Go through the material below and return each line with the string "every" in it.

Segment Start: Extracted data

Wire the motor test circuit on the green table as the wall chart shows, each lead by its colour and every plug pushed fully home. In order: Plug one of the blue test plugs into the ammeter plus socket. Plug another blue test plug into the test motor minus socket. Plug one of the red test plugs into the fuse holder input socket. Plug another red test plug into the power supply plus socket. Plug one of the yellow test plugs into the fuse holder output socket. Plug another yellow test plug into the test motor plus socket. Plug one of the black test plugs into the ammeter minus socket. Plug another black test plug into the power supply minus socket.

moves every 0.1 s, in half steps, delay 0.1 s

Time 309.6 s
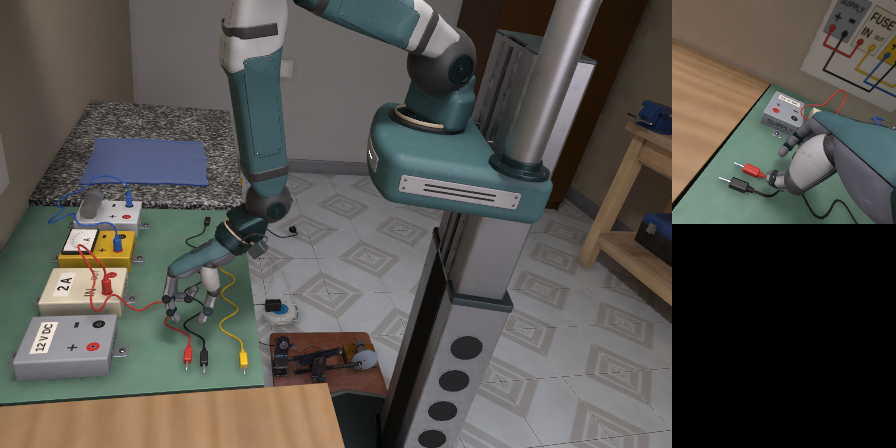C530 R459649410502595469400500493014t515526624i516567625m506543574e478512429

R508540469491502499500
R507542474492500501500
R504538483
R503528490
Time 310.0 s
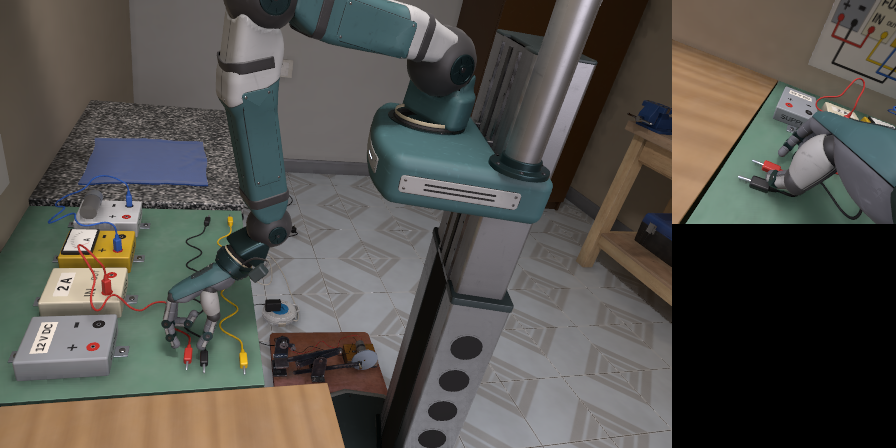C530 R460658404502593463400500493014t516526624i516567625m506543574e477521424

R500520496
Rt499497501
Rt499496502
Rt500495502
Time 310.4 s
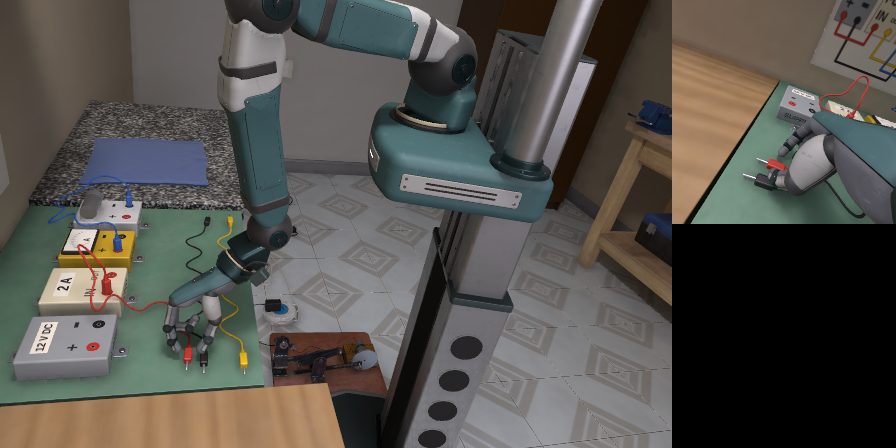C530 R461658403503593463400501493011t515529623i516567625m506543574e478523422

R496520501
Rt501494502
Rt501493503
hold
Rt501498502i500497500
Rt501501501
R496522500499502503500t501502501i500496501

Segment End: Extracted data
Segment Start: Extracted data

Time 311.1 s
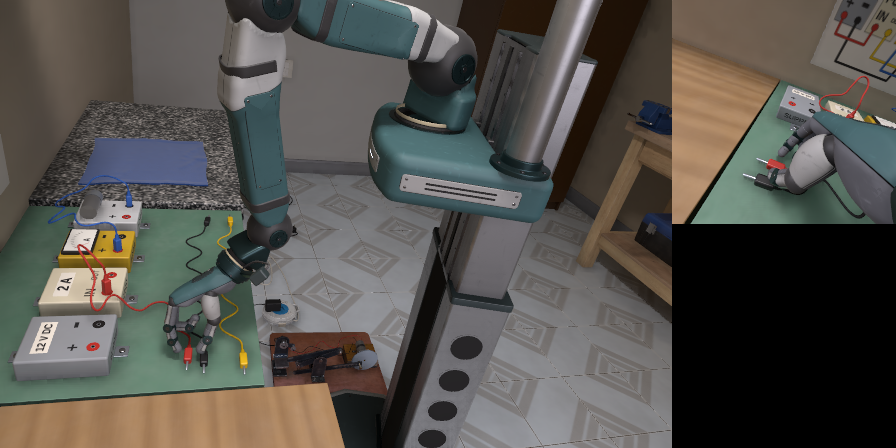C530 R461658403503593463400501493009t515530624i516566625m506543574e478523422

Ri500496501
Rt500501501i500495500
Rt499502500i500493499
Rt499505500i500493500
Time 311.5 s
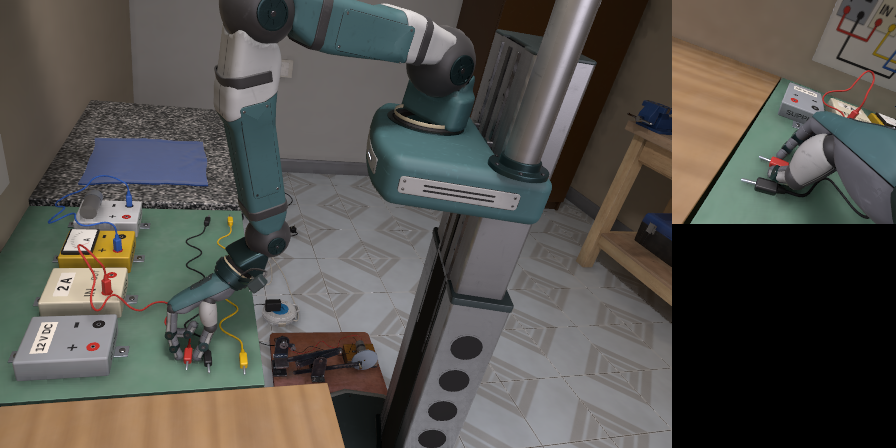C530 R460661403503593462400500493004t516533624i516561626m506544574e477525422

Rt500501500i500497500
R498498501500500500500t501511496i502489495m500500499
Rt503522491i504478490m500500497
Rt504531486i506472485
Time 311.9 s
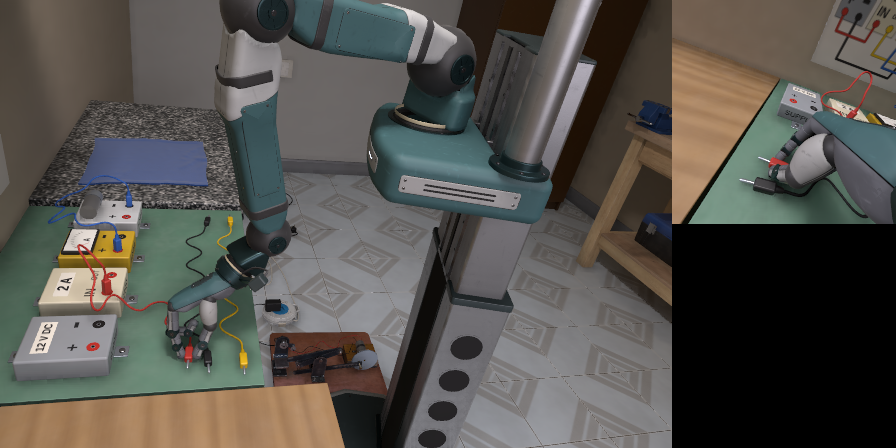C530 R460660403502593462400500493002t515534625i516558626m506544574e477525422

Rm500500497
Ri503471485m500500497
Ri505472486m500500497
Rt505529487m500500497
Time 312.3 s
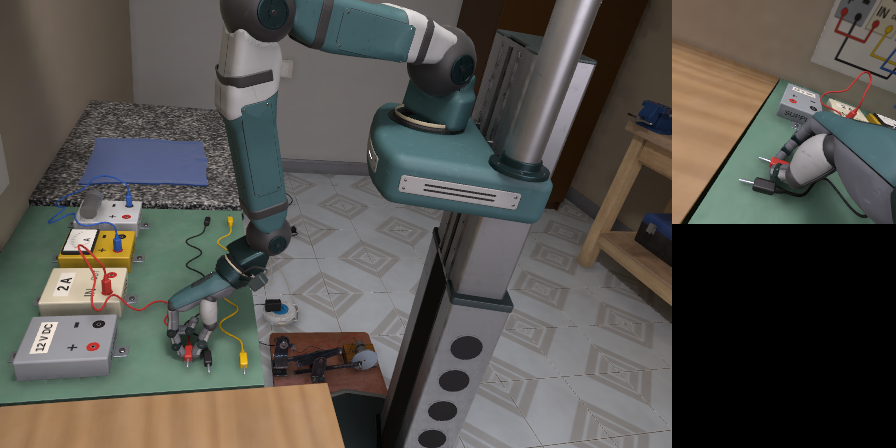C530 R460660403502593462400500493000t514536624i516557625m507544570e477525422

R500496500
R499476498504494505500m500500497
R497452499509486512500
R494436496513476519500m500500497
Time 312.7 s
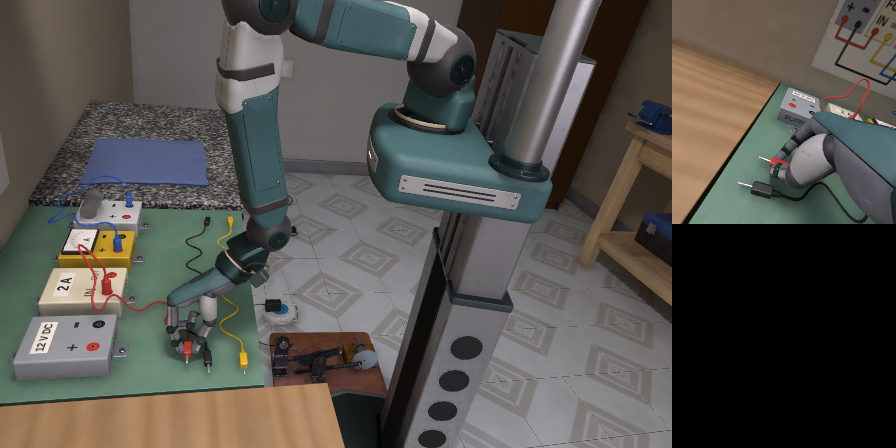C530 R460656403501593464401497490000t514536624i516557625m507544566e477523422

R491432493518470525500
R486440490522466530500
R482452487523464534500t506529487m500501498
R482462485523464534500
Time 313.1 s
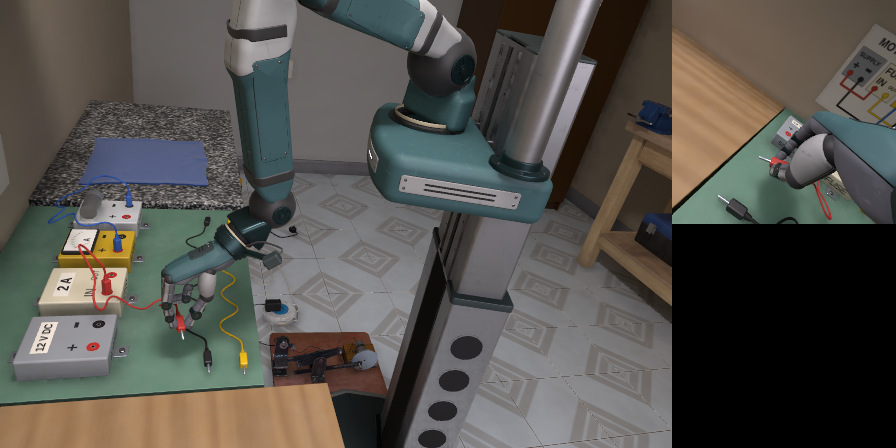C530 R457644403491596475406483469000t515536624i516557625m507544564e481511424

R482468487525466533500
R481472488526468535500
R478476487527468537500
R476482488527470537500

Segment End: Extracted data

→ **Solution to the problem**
Wire the motor test circuit on the green table as the wall chart shows, each lead by its colour and every plug pushed fully home. In order: Plug one of the blue test plugs into the ammeter plus socket. Plug another blue test plug into the test motor minus socket. Plug one of the red test plugs into the fuse holder input socket. Plug another red test plug into the power supply plus socket. Plug one of the yellow test plugs into the fuse holder output socket. Plug another yellow test plug into the test motor plus socket. Plug one of the black test plugs into the ammeter minus socket. Plug another black test plug into the power supply minus socket.
moves every 0.1 s, in half steps, delay 0.1 s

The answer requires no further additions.